We thank Nutman and Friend (2008) for their interest in our work on the enigmatic Akilia rocks (McKeegan et al., 2007) and for affording us an opportunity to further discuss our results. Contrary to the impression given by Nutman and Friend, the purpose of our study was neither to explicitly seek biogenic remnants nor to quantify the frequency of occurrence of apatite-hosted graphitic inclusions in Akilia sample G91–26. Our intent was also not to elucidate the complex geologic history of the Akilia supracrustals (interested readers should consult Manning et al. [2006]). Rather, our more modest goal was to demonstrate the occurrence of apatite-hosted graphitic inclusions in this rock and to document the morphology, molecular state, and isotopic composition of one such specimen.

Our work was motivated by Lepland et al. (2005) who reported that they had been unable to confirm the presence of graphite in Akilia apatite, a result echoed in a widely circulated opinion piece (Moorbath, 2005). Such contributions cast doubt on the reliability of the carbon isotope data obtained in the University of California–Los Angeles secondary ion mass spectrometry (SIMS) lab, where Mojzsis et al. (1996) carried out the original study, suggesting, for example, that “it remains to be established what objects were analyzed” (Lepland et al., 2005, p. 78). A measure of uncertainty was justified: the original study did not include high-resolution images of the targets analyzed, and the isotopic measurements themselves consumed the subnanogram carbon spots uncovered by successive sputtering of the Cs+ primary ion beam. To resolve such uncertainty, we employed instrumentation that was not available to Mojzsis and colleagues in 1995. Raman imagery enabled us to make a high-resolution three-dimensional map of a quartz-enclosed, apatite-hosted graphite inclusion and to characterize this three-mineral complex in situ, prior to ion micro-probe analysis. Isotopically light carbonaceous (graphitic) inclusions demon strably occur in apatite in this rock. The implications of this finding may be debatable, but the existence of graphitic inclusions in apatite grains of the Akilia sample G91–26 is not.

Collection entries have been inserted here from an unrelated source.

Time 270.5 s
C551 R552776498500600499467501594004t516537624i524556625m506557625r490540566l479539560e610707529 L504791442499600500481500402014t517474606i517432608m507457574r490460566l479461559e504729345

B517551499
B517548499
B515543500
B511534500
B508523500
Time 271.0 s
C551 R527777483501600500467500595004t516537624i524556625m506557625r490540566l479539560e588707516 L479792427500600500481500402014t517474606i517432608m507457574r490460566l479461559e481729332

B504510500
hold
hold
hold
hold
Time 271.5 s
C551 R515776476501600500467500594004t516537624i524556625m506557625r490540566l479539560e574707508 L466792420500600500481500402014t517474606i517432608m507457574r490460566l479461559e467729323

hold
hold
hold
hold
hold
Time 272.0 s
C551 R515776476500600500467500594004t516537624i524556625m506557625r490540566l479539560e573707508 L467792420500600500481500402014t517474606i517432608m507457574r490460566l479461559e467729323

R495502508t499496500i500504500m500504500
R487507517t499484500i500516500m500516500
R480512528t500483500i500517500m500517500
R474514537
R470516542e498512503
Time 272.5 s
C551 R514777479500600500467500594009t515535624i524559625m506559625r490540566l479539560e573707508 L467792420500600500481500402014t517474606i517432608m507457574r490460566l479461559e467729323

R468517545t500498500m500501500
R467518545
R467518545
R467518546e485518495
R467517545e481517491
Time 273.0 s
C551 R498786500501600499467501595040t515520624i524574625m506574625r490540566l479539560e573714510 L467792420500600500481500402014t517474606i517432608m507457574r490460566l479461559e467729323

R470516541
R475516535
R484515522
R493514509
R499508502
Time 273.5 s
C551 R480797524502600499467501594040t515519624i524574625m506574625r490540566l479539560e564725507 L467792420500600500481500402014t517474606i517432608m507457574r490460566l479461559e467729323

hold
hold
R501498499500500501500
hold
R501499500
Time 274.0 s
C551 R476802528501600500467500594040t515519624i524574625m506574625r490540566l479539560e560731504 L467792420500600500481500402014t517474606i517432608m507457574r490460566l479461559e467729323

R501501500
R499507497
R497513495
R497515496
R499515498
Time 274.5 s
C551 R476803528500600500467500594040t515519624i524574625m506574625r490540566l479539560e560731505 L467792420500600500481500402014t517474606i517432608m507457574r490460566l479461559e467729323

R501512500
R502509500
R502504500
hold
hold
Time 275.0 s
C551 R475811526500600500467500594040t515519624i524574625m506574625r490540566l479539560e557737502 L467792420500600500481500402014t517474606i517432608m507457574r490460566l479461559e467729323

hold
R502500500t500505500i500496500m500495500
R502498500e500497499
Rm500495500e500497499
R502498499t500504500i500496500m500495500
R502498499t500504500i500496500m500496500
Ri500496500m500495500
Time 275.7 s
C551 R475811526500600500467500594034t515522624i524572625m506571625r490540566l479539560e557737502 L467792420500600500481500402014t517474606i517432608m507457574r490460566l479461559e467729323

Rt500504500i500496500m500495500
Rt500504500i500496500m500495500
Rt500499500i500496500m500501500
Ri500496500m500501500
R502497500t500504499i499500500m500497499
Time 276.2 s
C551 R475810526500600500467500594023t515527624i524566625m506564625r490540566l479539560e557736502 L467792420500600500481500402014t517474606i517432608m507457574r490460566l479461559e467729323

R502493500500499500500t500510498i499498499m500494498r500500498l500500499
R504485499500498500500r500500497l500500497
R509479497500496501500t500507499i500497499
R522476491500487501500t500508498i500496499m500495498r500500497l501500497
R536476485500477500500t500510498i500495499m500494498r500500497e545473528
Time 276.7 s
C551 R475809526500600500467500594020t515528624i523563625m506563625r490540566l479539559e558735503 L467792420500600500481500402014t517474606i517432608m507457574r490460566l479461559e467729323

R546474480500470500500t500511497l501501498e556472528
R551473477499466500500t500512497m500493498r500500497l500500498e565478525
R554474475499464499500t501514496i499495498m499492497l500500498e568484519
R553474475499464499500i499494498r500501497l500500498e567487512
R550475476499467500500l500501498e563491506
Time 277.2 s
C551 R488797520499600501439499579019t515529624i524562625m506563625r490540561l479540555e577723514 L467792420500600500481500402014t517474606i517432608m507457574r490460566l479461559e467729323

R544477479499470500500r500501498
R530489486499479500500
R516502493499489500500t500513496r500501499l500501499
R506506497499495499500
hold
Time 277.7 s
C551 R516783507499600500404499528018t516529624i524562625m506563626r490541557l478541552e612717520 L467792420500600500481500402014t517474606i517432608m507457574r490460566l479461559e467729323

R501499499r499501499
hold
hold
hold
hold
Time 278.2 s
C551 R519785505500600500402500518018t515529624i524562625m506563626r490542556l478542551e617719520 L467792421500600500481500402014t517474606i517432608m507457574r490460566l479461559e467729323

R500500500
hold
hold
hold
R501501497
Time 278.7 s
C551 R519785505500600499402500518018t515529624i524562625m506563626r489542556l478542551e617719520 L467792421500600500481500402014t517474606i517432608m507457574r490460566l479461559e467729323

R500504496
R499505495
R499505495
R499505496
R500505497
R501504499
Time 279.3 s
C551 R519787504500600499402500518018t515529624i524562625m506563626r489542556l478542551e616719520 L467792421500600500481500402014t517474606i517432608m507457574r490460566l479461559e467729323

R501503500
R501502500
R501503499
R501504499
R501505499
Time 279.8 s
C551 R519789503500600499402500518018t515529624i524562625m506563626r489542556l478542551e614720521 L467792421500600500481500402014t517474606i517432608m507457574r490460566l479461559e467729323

In their commentary, Nutman and Friend place emphasis on the fact that the Akilia apatite grains are of metamorphic origin, rather than being syngenetic with rock formation. That both the apatite and their graphitic inclusions are metamorphic minerals is not in doubt, but as our work was intended to address the existence of such inclusions, not their geologic history, we saw no need to cite Nutman and Friend (2006) regarding rare-earth element (REE) distributions. In fact, the relevance of an exchange of REE between apatite and a garnet-equilibrated reservoir to the central issue of whether graphite retains an isotope composition of any pre-diagenetic material is not clear. Nevertheless, we agree that the petrogenesis of the graphitic inclusions and the timing of their emplacement are important unresolved issues. Regarding the origin of such carbonaceous matter, Nutman and Friend acknowledge that “recrystallization of … biogenic material is ... one possibility,” a possibility, it should be noted, that is consistent with the measured carbon isotopic composition.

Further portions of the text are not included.